Simulation tasks make heavy use of object allocation and deallocation. Therefore, we have switched to TBB malloc_proxy (tbb44_20151115oss). This improved the scalability significantly.
However, scalability is nonetheless poor. When comparing sequential (1 worker thread) with parallel execution (8 worker threads), I can observe the following (footnote 1):
- The runtime of an individual task is increasing several seconds when running in parallel.
- CPI is increasing from 0.616 to 0.688.
- Front-end bound is decreasing from 23.7% to 17.2%, bad speculation is decreasing from 6.5% to 5.7%.
- Backend-bound is increasing from 47.7% to 56.9%.
- Retiring is decreasing from 22.1% to 20.2%.
I initially suspected that in parallel execution the L3 cache is used less efficiently, since all 8 workers compete on space in the L3 cache. However, non of the functions with a high difference in runtime is DRAM bound according to VTune.
When digging into the backend-bound category, I see that it is mostly “Core-bound” or “DTLB Overhead” which is going up. I don’t understand why those metrics are higher when I increase the number of workers. Since (at least in my understanding) execution ports and DTLB buffers are not shared among cores. Therefore, I would be really happy to learn what could cause such a behaviour and how I could try to mitigate it.
I uploaded an excerpt from VTune here (sorry for strange page format):
I tried Windows’s native SetThreadAffinityMask to bind threads to individual cores, but I could not notice any difference.
My testing system is equipped with a 8-core Xeon E5-2630 v3 processor, hence it cannot be a NUMA problem. Turbo boost is turned off for this analysis.
Any hints and suggestions are welcomed!
Thank you in advance.
(1) All values obtained when filtering on actual simulation function, hence ignoring everything happening outside of parallel region.
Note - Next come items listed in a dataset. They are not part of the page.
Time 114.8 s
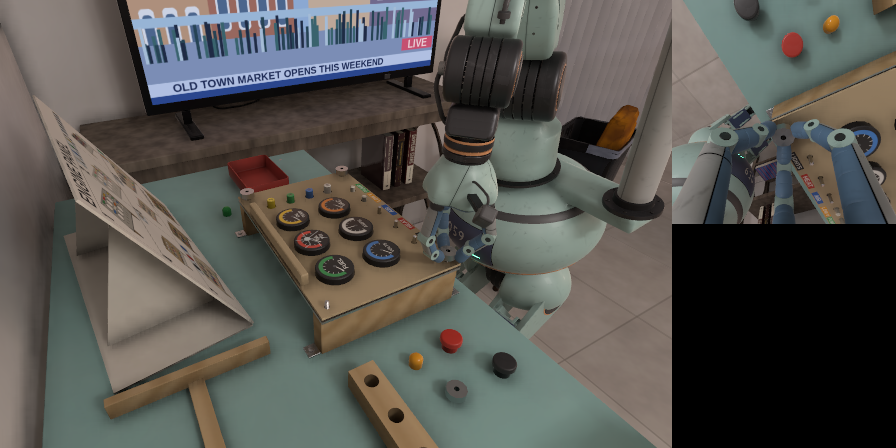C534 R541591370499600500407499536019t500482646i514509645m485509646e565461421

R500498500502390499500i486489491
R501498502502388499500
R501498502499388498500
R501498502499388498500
After reading this post I think I understand a lot better what is happening. When running in parallel, I can observe many more PAGE_WALKER_LOADS.DTLB_MEMORY events. The concurrent workers seem to evict each others entries from the shared L3 cache. Similarly, DTLB_STORE_MISSES.WALK_DURATION is increasing significantly.
Comments and suggestions are still very welcome.
Thank you and best regard
I'm not familiar with your code. My opinions are: 1) adjust your data structure to avoid page fault, blocking data and keep them best utilizing in cache 2) Avoid (reduce) use shared variables in each thread, use thread local variables instead. 3) Reduce critical code area if possible.
>>>Backend-bound is increasing from 47.7% to 56.9%.>>>
I suppose that Backend-Bound is increased because of inter-thread synchronization. I was thinking about the situation where multiple threads are operating on some data array and performing reduction-like computation.